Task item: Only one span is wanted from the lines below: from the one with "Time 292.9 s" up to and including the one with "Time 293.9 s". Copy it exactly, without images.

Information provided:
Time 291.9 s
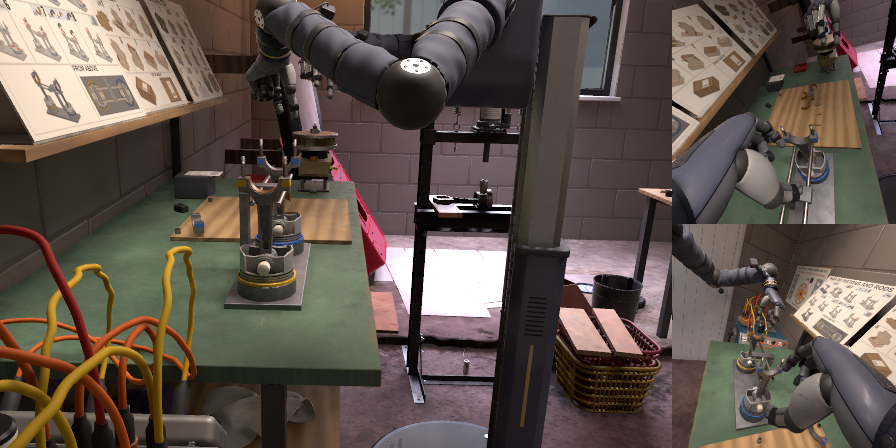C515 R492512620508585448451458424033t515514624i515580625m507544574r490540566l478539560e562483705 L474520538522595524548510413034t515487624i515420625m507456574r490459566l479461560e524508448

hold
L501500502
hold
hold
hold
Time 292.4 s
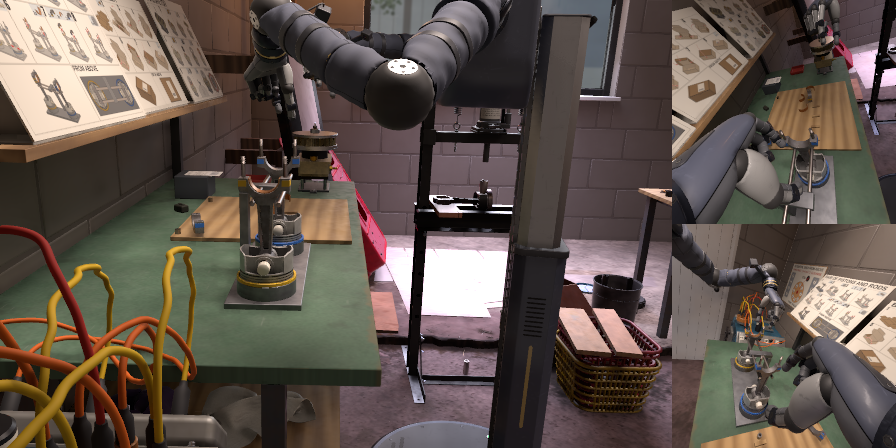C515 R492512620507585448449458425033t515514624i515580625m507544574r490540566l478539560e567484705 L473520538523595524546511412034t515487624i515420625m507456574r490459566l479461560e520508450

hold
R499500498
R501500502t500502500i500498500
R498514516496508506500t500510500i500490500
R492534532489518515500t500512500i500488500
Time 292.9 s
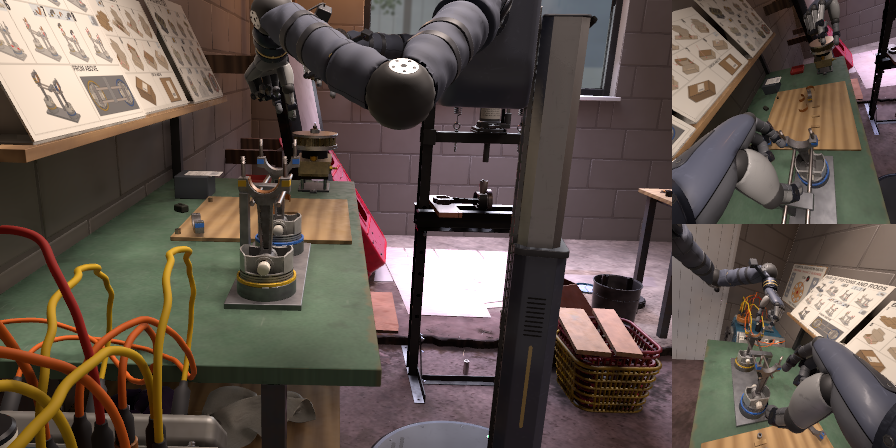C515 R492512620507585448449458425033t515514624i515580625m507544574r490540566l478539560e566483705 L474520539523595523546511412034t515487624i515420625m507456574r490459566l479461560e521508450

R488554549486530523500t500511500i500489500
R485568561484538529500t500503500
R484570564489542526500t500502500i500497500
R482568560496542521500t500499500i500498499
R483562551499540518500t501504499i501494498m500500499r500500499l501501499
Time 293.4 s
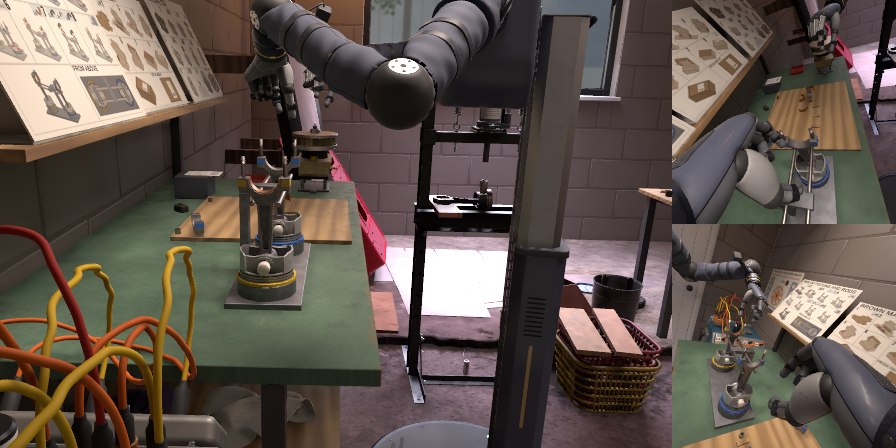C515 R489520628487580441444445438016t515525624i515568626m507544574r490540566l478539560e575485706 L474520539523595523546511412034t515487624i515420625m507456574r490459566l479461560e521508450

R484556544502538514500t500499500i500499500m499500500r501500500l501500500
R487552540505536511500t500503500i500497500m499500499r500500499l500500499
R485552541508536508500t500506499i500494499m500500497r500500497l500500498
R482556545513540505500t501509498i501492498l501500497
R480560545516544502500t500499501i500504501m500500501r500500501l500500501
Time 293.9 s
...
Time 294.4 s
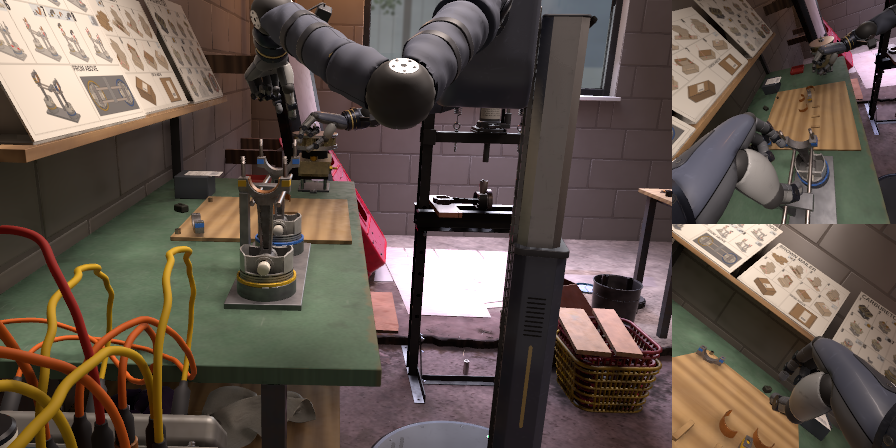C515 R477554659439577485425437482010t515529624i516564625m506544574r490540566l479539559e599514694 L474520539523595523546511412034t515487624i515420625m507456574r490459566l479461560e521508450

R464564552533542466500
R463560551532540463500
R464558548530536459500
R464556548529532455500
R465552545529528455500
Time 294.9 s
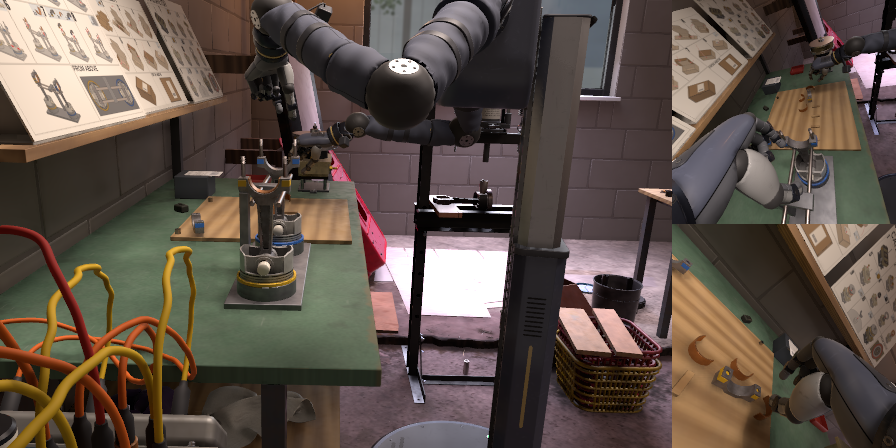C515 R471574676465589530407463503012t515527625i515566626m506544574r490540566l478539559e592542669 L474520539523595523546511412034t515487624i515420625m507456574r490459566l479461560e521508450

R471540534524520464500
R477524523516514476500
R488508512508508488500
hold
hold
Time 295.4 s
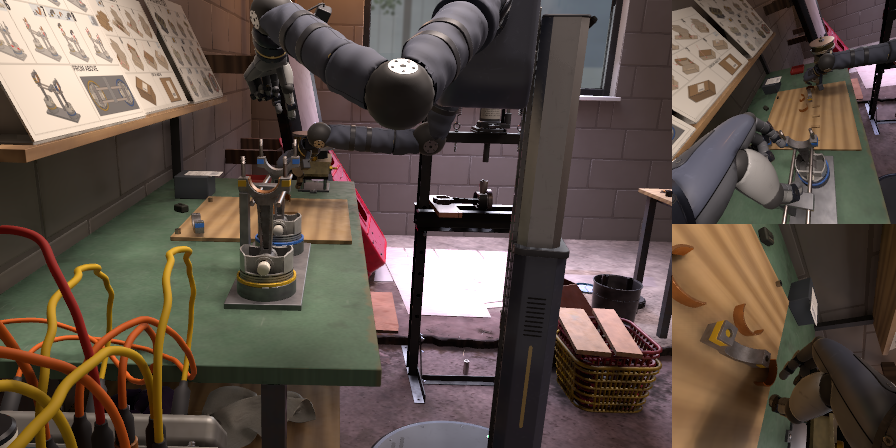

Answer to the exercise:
Time 292.9 s
C515 R492512620507585448449458425033t515514624i515580625m507544574r490540566l478539560e566483705 L474520539523595523546511412034t515487624i515420625m507456574r490459566l479461560e521508450

R488554549486530523500t500511500i500489500
R485568561484538529500t500503500
R484570564489542526500t500502500i500497500
R482568560496542521500t500499500i500498499
R483562551499540518500t501504499i501494498m500500499r500500499l501501499
Time 293.4 s
C515 R489520628487580441444445438016t515525624i515568626m507544574r490540566l478539560e575485706 L474520539523595523546511412034t515487624i515420625m507456574r490459566l479461560e521508450

R484556544502538514500t500499500i500499500m499500500r501500500l501500500
R487552540505536511500t500503500i500497500m499500499r500500499l500500499
R485552541508536508500t500506499i500494499m500500497r500500497l500500498
R482556545513540505500t501509498i501492498l501500497
R480560545516544502500t500499501i500504501m500500501r500500501l500500501
Time 293.9 s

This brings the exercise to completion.